I've shipped side projects on custom VPS setups, on Heroku, on various platforms. Most of them are dead now — killed by expired SSL certificates, crashed processes nobody restarted, or hosting bills I forgot to pay.

This one survived because I chose boring infrastructure. Cloud Run isn't exciting. It doesn't require Kubernetes knowledge or a DevOps pipeline. But it's the reason this app is still answering requests six months later instead of returning a 502 page.

The real lesson: for side projects, pick the deployment that requires the least ongoing attention. The best infrastructure is the kind you forget about.

Google Gemini Feedback

They asked for candor. Here it is.

The Good

Multimodal understanding is genuinely impressive. This isn't image labeling — Gemini infers historical context, era, cultural significance, and narrative arc from a single photograph. I've uploaded obscure family photos from the 1940s Caucasus region and gotten narrations that correctly identified the approximate era, clothing styles, and regional context. That's not pattern matching. That's understanding.

Flash model speed makes AI feel invisible. The narration generates fast enough that users don't feel like they're "waiting for AI." They click, and the story appears. That speed is the difference between a tool people use once and a tool people explore.

AI Studio as a prototyping environment is unmatched for getting to a deployed app quickly. I went from concept to deployed Cloud Run app in a single focused session. The integration between the IDE, the model playground, and the deployment pipeline is seamless.

Image editing quality is creative, not just mechanical. The Re-imagine feature doesn't just apply filters. It generates genuinely new interpretations of scenes. Users asked to "add color to this black-and-white photo" don't get colorization — they get a reimagined scene that feels alive.

The Bad

Model name changes in production are a real problem. gemini-2.5-flash-image-preview becoming gemini-2.5-flash-image broke my app with no warning, no deprecation period, and no migration guide. For hackathon projects, this is a shrug. For anything meant to stay running, it's a trust issue. I'd love to see semantic versioning or at least alias support for model endpoints — let the old name forward to the new one for 90 days.

AI Studio project storage migration caused real confusion. The shift from Google Drive storage to AI Studio-native storage happened without a clear heads-up to builders who had deployed apps. Sharing flows broke. The fix was simple once understood, but discovering it required digging.

The Honest

Running this app for six months has given me a perspective most builders don't get.

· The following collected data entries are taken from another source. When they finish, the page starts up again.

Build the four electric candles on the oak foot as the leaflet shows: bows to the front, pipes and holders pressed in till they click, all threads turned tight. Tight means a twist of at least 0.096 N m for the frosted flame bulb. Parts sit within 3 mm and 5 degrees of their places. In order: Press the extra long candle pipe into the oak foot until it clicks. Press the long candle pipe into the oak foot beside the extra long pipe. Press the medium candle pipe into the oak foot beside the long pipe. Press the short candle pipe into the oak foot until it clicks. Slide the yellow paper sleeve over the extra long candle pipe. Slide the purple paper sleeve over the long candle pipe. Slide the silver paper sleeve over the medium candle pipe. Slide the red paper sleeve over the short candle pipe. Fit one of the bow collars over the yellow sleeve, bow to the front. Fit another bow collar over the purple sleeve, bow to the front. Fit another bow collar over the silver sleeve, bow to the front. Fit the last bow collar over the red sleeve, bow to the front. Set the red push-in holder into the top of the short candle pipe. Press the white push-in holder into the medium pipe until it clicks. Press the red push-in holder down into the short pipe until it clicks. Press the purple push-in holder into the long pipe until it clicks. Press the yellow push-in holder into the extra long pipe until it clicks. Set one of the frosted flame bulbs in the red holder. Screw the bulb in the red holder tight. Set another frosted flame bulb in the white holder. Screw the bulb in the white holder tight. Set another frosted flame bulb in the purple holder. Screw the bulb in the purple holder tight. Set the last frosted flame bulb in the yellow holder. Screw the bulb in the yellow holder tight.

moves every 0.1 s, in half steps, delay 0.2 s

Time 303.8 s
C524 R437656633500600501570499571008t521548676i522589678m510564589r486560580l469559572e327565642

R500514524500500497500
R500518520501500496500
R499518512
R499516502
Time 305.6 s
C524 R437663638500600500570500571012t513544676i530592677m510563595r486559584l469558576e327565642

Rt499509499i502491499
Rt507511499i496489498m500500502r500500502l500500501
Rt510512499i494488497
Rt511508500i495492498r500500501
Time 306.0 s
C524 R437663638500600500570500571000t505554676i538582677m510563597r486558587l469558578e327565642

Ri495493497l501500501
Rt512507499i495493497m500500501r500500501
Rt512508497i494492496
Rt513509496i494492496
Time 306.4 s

The short version: Gemini is a strong foundation for building real things. The multimodal capabilities are not a gimmick. The speed is production-ready. The deployment story via Cloud Run is the best I've seen in the AI space.

Looking Forward

Six months with Gemini has made me genuinely excited about where these models are headed. The multimodal understanding is already strong — I'm looking forward to seeing what comes next with longer context windows, better video processing, and the continued improvements to image generation. If the tooling around production stability catches up (version pinning, deprecation notices, changelogs), Gemini becomes a no-brainer foundation for any AI-powered project. I'll be building with it again.

Every photo has a story. Most of them die with the people who were there. Tools like this won't bring those people back, but they can make sure the stories don't disappear with the photographs.

Try it: Historical Photo/Video Narrator

Top comments (5)

shaniya alam • Mar 6

That sounds like a really interesting project. Building a Gemini-powered history narrator must have been a great way to experiment with how AI can turn historical information into engaging storytelling. After six months, I’m curious about what insights you gained regarding accuracy, context handling, and narrative consistency. Projects like this show how AI can make learning history more interactive and accessible. It would be great to hear what challenges you faced during development and whether user feedback changed the way you improved the narrator over time.